Coder Social home page Coder Social logo

Comments (19)

jan-auer avatar jan-auer commented on June 18, 2024 1

Thank you, this in fact points out the problem: transfer-encoding: chunked. The sentry web container is not able to handle this, and we should not be creating such a request. We'll submit a bugfix for this, thank you for uncovering it. (Edit: #890).

The configuration option you're setting, _client: reqwest, is unstable and still being developed. I'm curious what @untitaker wanted to test with this. In the meanwhile, I would suggest to switch back to the regular client.

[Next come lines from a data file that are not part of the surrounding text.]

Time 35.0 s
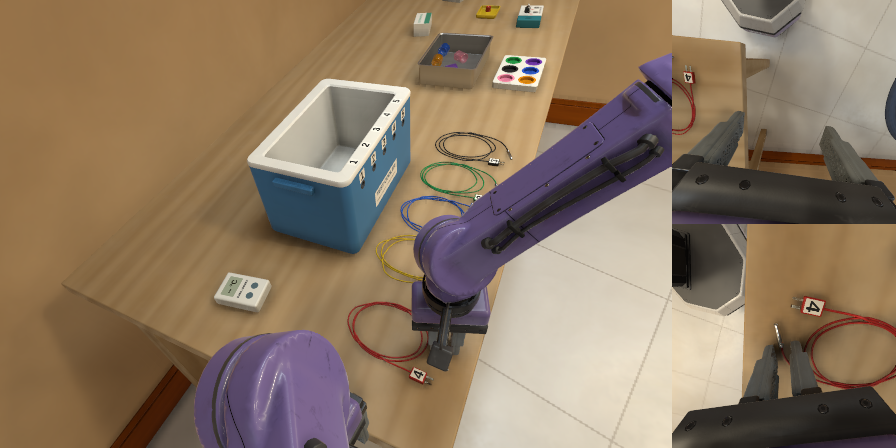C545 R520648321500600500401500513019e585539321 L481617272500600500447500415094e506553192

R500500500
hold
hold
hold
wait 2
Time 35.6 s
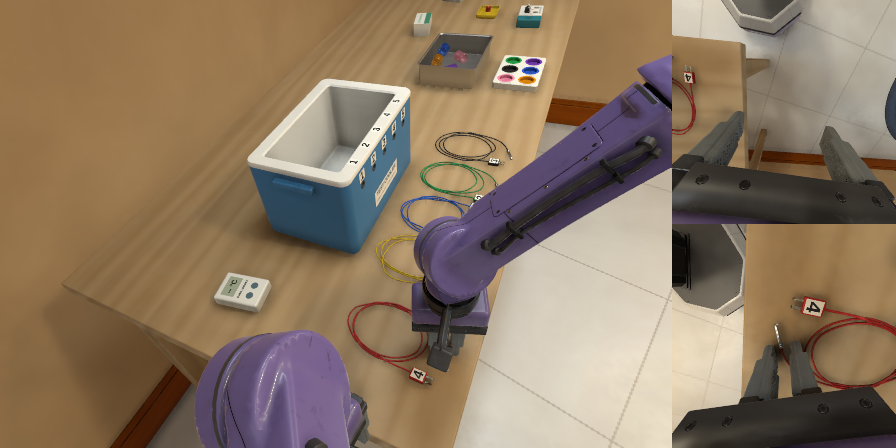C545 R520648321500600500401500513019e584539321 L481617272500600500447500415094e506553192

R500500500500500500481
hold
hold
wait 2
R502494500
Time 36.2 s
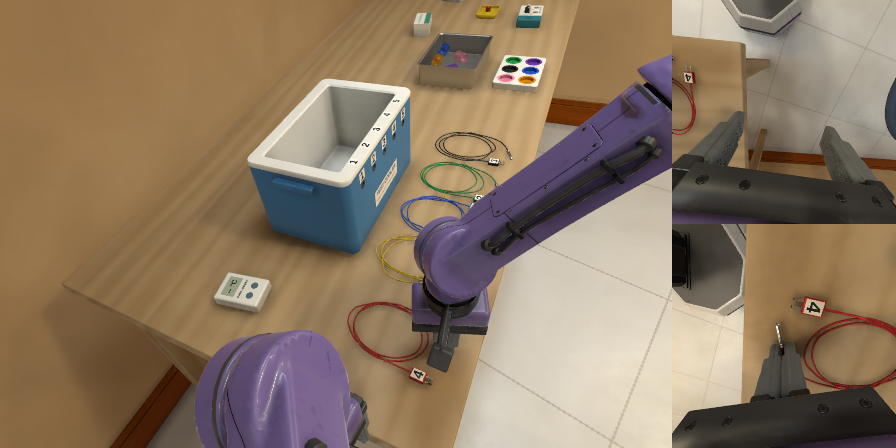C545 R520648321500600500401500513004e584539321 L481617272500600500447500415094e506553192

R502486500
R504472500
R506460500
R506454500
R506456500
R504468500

As this is likely an issue with the way the containers are being run or networking is set up, I would propose to move this issue to getsentry/onpremise. Any objections, @BYK?

from relay.

untitaker avatar untitaker commented on June 18, 2024

Can you try adding

http:
  _client: reqwest

to your config?

from relay.

mvaled avatar mvaled commented on June 18, 2024

@untitaker

Thanks for you response. After that change, things got bad turn:

2020-12-07T22:15:14Z [relay_server::actors::upstream] INFO: registering with upstream (http://web.sentry.svc:9190/)
2020-12-07T22:15:14Z [relay_server::actors::upstream] ERROR: authentication encountered error: upstream request returned error 400 Bad Request
  caused by: No valid json body
2020-12-07T22:15:31Z [relay_server::actors::upstream] INFO: registering with upstream (http://web.sentry.svc:9190/)
2020-12-07T22:15:31Z [relay_server::actors::upstream] ERROR: authentication encountered error: upstream request returned error 400 Bad Request
  caused by: No valid json body

from relay.

untitaker avatar untitaker commented on June 18, 2024

Cool, that's worse. Do you have capability to inspect the response body of sentry to relay? I wonder why the request is invalid.

from relay.

untitaker avatar untitaker commented on June 18, 2024

Context: We intend to switch to reqwest as HTTP client (the option to switch back/forth is temporary), so I think it's wasted time to investigate bugs in the old client.

from relay.

mvaled avatar mvaled commented on June 18, 2024

Do you have capability to inspect the response body of sentry to relay?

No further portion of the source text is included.